Medications must be taken consistently to remain effective. This helped to reinforce the so-called “revolving door” of mental health in which a person discontinues a medication, decompensates psychiatrically, is arrested or hospitalized, recovers, and repeats.
Policy makers never considered these complications of drug-based solutions. Doctors were often circumspect about the effectiveness of medications, but professional medical input into federal government programs was limited.
The era of deinstitutionalization reached its denouement with Reagan’s 1981 Omnibus Budget Reconciliation Act. It repealed federal funding for CMHCs, transformed other federal aid to the states into block grants, cut the dollar outlays by as much as 30 percent, and left the states with broad discretion over how to spend the money. By the mid-1990s, hospitals had mostly shrunk to their present size.
Mental Health Today
It would be a mistake to paint deinstitutionalization as a through-and-through failure.
The hospitals that existed in the 1940s were often abusive, and many people today can live their lives in a way they might only have dreamt of a century ago.
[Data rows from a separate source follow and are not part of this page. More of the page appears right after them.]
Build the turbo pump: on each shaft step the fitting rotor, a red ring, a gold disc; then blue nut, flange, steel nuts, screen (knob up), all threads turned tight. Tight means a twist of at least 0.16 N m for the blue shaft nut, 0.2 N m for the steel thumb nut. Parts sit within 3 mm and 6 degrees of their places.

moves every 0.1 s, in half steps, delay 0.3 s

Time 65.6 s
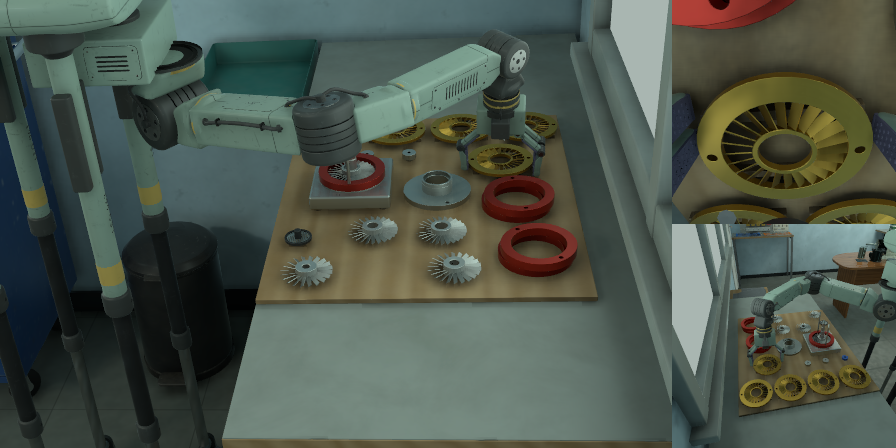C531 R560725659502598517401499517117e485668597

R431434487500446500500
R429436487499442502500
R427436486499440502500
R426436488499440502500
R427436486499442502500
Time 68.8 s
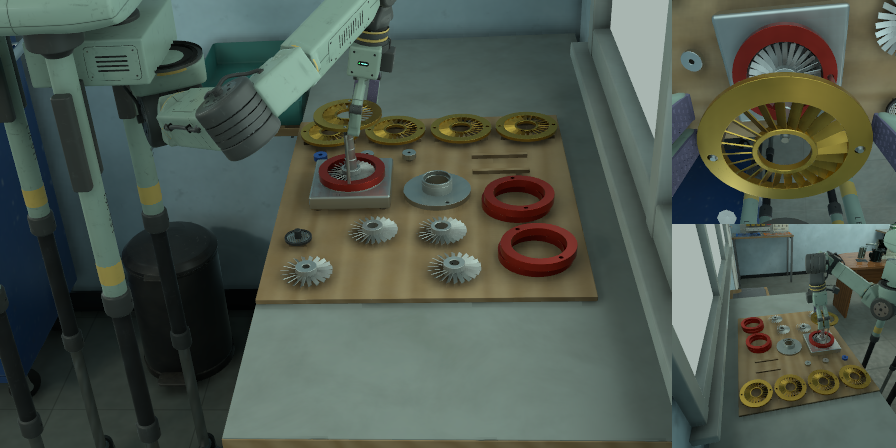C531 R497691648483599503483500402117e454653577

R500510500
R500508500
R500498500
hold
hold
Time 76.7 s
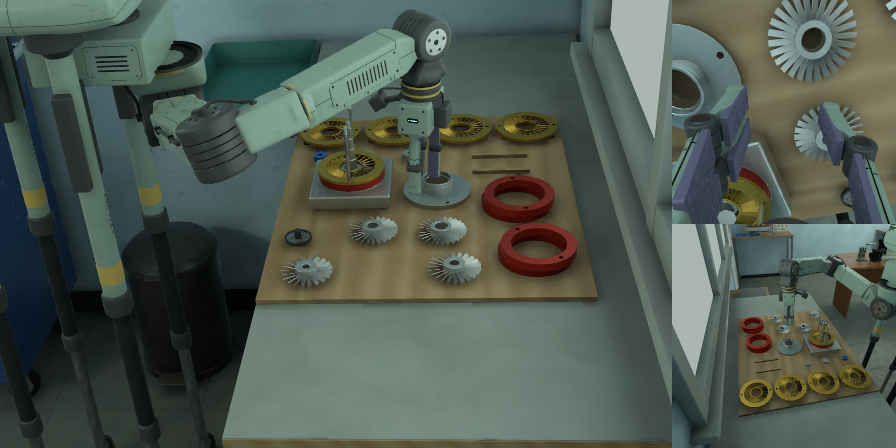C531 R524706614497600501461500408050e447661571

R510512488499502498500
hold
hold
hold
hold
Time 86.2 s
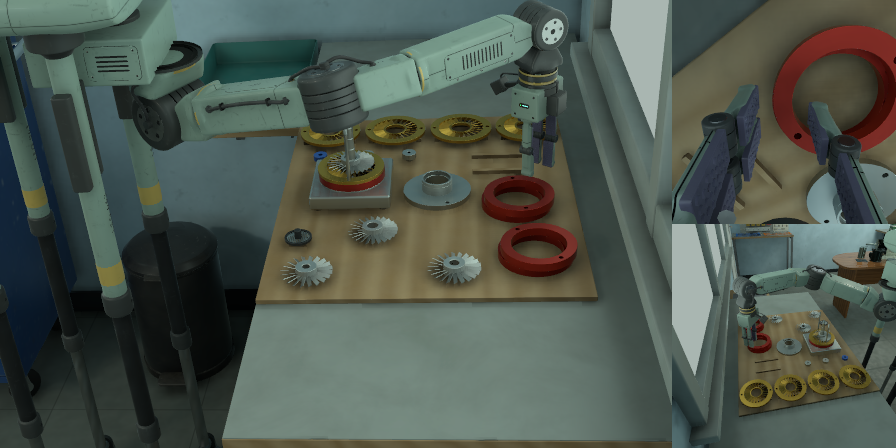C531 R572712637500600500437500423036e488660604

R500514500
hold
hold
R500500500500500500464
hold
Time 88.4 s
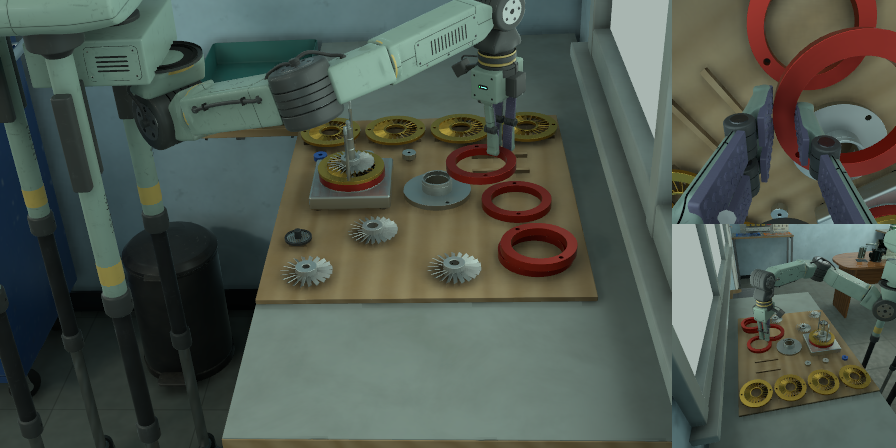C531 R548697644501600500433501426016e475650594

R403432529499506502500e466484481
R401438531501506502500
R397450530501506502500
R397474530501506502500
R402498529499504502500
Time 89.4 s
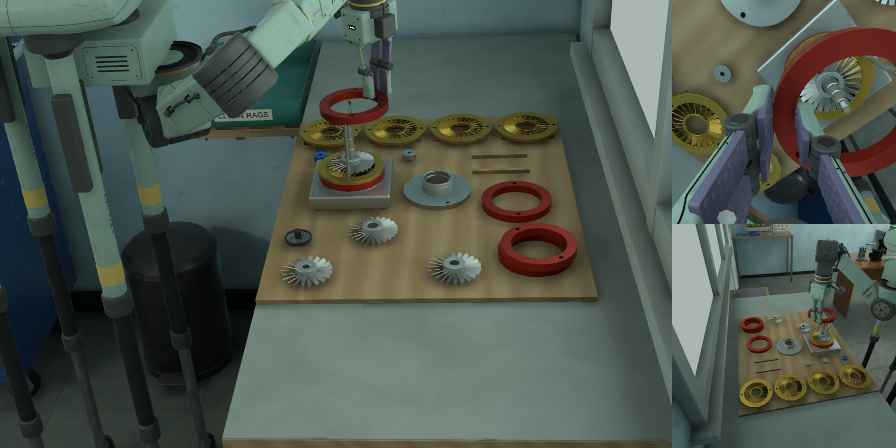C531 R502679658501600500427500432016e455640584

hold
Hospitalization was not the best option for people with mild symptoms that could be managed through medications.
Yet many people were left behind as well, either on the street or in jails and prisons.
What is striking about the legacy of deinstitutionalization is how much of it was motivated by financial opportunism on the part of the states. Over the course of the 20th century, states’ elderly patients could have their treatment funded by Medicaid, hospitals could be shrunk and staff ratios could be improved without having to actually spend more money, clinics would be cheaper to run than hospitals, and medications would maybe even obviate the need for any treatment at all.
This focus on reducing funding outlays helps to explain the limitations of this brand of reform: it was supposed to be cost-effective. Those individuals who required more support once they left the hospitals found themselves abandoned.

The creation of a large, indigent class of people with mental illnesses was not inevitable from a policy perspective. Studies from the United States, Germany, and Switzerland, among other countries, have confirmed that even people who have been institutionalized most of their lives and who have experienced severe mental illness for years on end can live independently if they have certain supports available: housing, aftercare, support networks, and jobs.
However, in the United States, those supports frequently have not existed, or in certain cases, have been eroded or ended once people returned to the community. Psychiatrists such as Robert Felix underestimated the extent to which they would be necessary, and politicians at the state and federal level were unwilling to spend the money.
As the mental health system again reemerges in public and policy discussions in the wake of another mass shooting, the question remains: Is there a link between closing the hospitals and mass shootings? In all likelihood, no. Americans do not suffer from higher rates of mental illness than other people in the world.
While not all agree, the general consensus among psychiatrists is that there is no meaningful link between mental illness and the number of mass shootings. Representing this majority scientific view, epidemiologist Matthew Miller argues that the number of mass shootings in the United States has far more to do with the availability of guns. In contrast, some psychiatrists such as E. Fuller Torrey maintain that there are certain links between untreated mental illness and violence (although Torrey’s conclusions are controversial and are challenged by other experts).

President Trump has recently suggested that the United States needs more hospitals and asylums to prevent future shootings. Whether this proposal is serious is up for debate. Current commitment laws would make it difficult to hold people against their will en masse.
To respond in this manner would simply reframe mental illness as a problem of violence, not of mistreatment and maltreatment of Americans with mental illness. Such a program would be unlikely to fix a broken system.
As for the state of Florida, legislators are trying to pass additional appropriations for mental health care. The long history of American approaches to mental illness should leave us doubtful that the funding would remain for long.